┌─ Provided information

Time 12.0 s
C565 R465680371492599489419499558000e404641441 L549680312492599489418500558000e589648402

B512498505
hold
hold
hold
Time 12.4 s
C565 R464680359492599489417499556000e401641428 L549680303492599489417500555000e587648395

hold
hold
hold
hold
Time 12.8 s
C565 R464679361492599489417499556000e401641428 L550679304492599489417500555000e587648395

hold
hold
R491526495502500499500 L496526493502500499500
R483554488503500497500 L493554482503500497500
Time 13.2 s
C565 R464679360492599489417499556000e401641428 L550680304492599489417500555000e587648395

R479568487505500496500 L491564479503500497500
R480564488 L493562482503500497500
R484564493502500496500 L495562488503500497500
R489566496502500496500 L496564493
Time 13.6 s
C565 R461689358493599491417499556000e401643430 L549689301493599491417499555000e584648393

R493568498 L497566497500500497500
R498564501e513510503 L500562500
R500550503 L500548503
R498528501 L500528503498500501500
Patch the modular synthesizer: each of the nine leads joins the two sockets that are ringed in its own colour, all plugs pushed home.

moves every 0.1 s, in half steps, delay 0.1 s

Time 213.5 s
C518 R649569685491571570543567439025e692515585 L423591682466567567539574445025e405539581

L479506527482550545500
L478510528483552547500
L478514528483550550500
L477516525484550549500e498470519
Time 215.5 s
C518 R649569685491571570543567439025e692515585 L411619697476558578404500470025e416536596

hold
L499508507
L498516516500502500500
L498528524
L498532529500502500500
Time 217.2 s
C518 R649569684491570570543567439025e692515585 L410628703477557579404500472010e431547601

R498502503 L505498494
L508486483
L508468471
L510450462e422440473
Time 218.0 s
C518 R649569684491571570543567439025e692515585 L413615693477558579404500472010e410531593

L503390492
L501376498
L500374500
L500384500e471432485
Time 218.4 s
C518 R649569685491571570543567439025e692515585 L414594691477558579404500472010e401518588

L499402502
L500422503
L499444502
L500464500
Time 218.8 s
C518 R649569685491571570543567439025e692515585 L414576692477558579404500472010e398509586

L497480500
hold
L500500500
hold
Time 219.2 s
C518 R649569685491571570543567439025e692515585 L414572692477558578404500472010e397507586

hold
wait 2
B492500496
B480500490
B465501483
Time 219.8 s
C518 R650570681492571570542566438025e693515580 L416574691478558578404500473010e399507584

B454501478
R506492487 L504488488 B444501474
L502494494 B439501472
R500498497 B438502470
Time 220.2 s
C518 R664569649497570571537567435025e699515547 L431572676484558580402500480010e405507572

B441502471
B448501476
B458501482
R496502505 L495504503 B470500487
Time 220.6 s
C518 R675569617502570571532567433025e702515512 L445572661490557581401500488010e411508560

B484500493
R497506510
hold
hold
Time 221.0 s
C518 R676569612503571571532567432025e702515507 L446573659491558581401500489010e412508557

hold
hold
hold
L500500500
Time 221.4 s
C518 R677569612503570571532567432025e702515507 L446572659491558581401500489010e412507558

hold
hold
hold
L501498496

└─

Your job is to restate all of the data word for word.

Time 12.0 s
C565 R465680371492599489419499558000e404641441 L549680312492599489418500558000e589648402

B512498505
hold
hold
hold
Time 12.4 s
C565 R464680359492599489417499556000e401641428 L549680303492599489417500555000e587648395

hold
hold
hold
hold
Time 12.8 s
C565 R464679361492599489417499556000e401641428 L550679304492599489417500555000e587648395

hold
hold
R491526495502500499500 L496526493502500499500
R483554488503500497500 L493554482503500497500
Time 13.2 s
C565 R464679360492599489417499556000e401641428 L550680304492599489417500555000e587648395

R479568487505500496500 L491564479503500497500
R480564488 L493562482503500497500
R484564493502500496500 L495562488503500497500
R489566496502500496500 L496564493
Time 13.6 s
C565 R461689358493599491417499556000e401643430 L549689301493599491417499555000e584648393

R493568498 L497566497500500497500
R498564501e513510503 L500562500
R500550503 L500548503
R498528501 L500528503498500501500
Patch the modular synthesizer: each of the nine leads joins the two sockets that are ringed in its own colour, all plugs pushed home.

moves every 0.1 s, in half steps, delay 0.1 s

Time 213.5 s
C518 R649569685491571570543567439025e692515585 L423591682466567567539574445025e405539581

L479506527482550545500
L478510528483552547500
L478514528483550550500
L477516525484550549500e498470519
Time 215.5 s
C518 R649569685491571570543567439025e692515585 L411619697476558578404500470025e416536596

hold
L499508507
L498516516500502500500
L498528524
L498532529500502500500
Time 217.2 s
C518 R649569684491570570543567439025e692515585 L410628703477557579404500472010e431547601

R498502503 L505498494
L508486483
L508468471
L510450462e422440473
Time 218.0 s
C518 R649569684491571570543567439025e692515585 L413615693477558579404500472010e410531593

L503390492
L501376498
L500374500
L500384500e471432485
Time 218.4 s
C518 R649569685491571570543567439025e692515585 L414594691477558579404500472010e401518588

L499402502
L500422503
L499444502
L500464500
Time 218.8 s
C518 R649569685491571570543567439025e692515585 L414576692477558579404500472010e398509586

L497480500
hold
L500500500
hold
Time 219.2 s
C518 R649569685491571570543567439025e692515585 L414572692477558578404500472010e397507586

hold
wait 2
B492500496
B480500490
B465501483
Time 219.8 s
C518 R650570681492571570542566438025e693515580 L416574691478558578404500473010e399507584

B454501478
R506492487 L504488488 B444501474
L502494494 B439501472
R500498497 B438502470
Time 220.2 s
C518 R664569649497570571537567435025e699515547 L431572676484558580402500480010e405507572

B441502471
B448501476
B458501482
R496502505 L495504503 B470500487
Time 220.6 s
C518 R675569617502570571532567433025e702515512 L445572661490557581401500488010e411508560

B484500493
R497506510
hold
hold
Time 221.0 s
C518 R676569612503571571532567432025e702515507 L446573659491558581401500489010e412508557

hold
hold
hold
L500500500
Time 221.4 s
C518 R677569612503570571532567432025e702515507 L446572659491558581401500489010e412507558

hold
hold
hold
L501498496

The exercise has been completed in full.